I've been intrigued about this idea of blackness I've absorbed since childhood and what it really means. As an adult (yes, it can take me quite some time to get a clue) I've learned blackness isn't a monolith. There as much diversity in the black community as any other *but* there seems to be a bigger rift between those who've been here for generation having the history of slavery and the civil rights movement shape parents and grandparents versus those who've come more recently from Africa or the Caribbean. Once again my perspectives most likely skewed because as a child all the black folks I knew were in academia or family of those in academia. (Which could be a way of saying more likely to be Quakers! LOL)

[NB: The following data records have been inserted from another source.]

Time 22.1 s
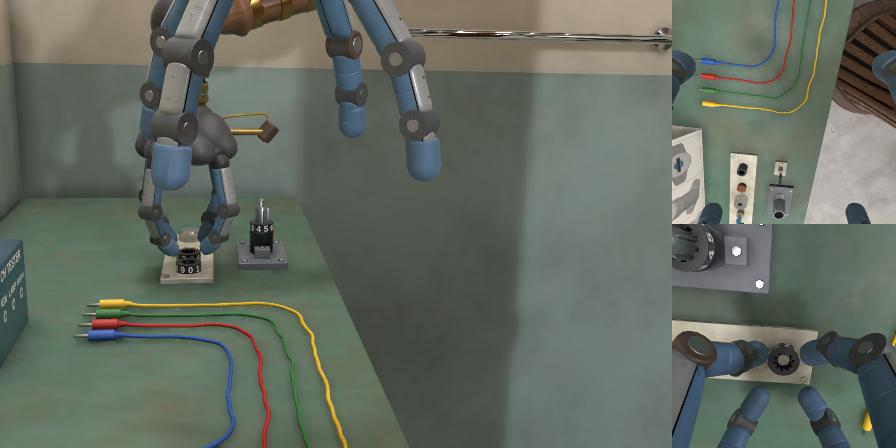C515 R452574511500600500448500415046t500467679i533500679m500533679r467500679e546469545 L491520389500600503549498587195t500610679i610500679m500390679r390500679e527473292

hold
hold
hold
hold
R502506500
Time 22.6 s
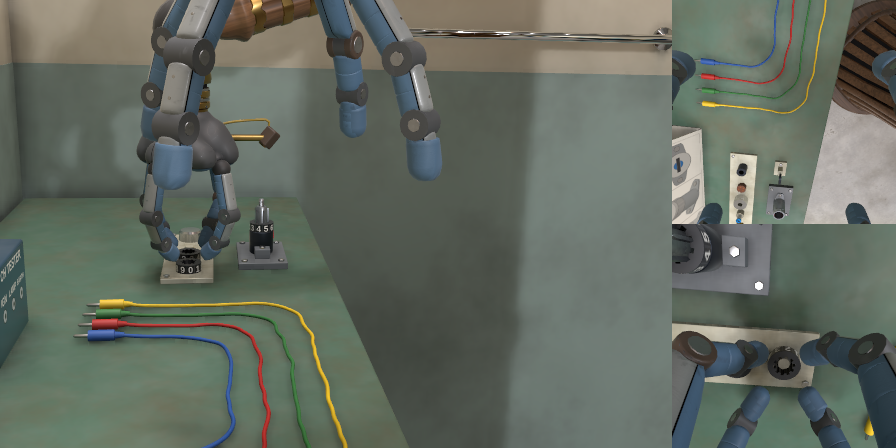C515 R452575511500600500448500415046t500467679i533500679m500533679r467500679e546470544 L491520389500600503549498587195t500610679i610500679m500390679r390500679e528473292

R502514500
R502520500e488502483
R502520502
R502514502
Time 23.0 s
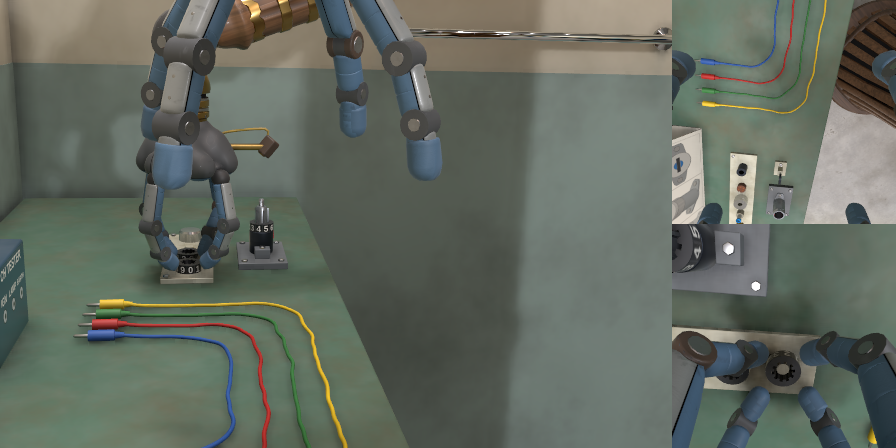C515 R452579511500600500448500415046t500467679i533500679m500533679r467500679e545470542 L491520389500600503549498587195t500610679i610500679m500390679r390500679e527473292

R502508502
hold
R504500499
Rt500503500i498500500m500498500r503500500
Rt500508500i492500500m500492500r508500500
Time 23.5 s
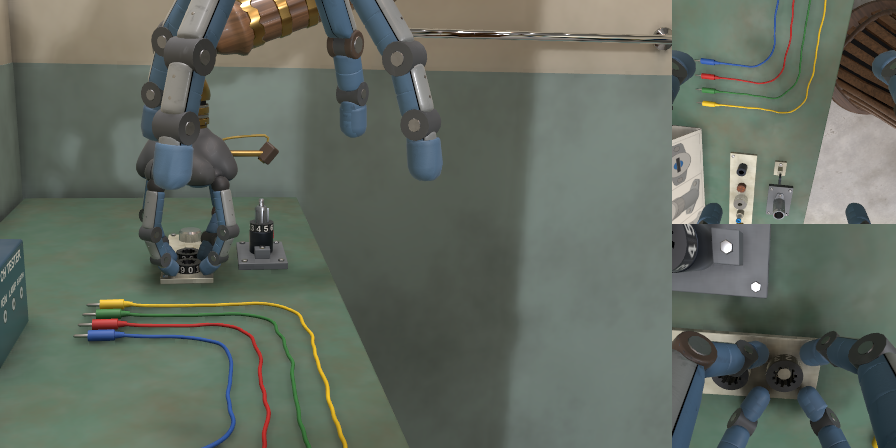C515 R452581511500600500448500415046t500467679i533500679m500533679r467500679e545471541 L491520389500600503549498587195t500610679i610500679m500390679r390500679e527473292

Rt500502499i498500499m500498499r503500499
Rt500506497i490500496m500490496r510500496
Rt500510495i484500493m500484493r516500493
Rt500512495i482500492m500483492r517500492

I bring this up because, now remember I'm not a historian but an armchair observer, I think the perspective of a group who's concerned about social and economic justice and working to right things where they see wrong is very different from groups that live economic and social injustice and seek to survive first and change second. They *can* make good allies if the privileged class is sensitive, respectful, and doesn't come across as knowing it all, having it all, and just needing the needy to follow their plan. That's so offensive. I've had a misguided person treat me that way and it rankles. I could not be in fellowship with a group of people like her. As it is I only have an ongoing relationship with her because we are related. Back to my point it's hard to relate to someone as an insider if they don't have any skin in the game. Lansing schools have a lot of suckiness. It's hard to feel people are truly with you in the fight if their kids are homeschooled, private schooled, or schooled in neighboring districts with excellent reputations. Folks know which people working diligently alongside them could pull out instantly without long-term negative repercussions for them and theirs. It's much harder to have the same sort of deep intimacy with such folks.
The advantage I see the Quakers have is if someone decides to speak up about the negative words and attitudes they've received, the community is far more likely to listen, take the message/perspective to heart and reflect on it than to dismiss it as an isolated fluke like the religious communities I've been in.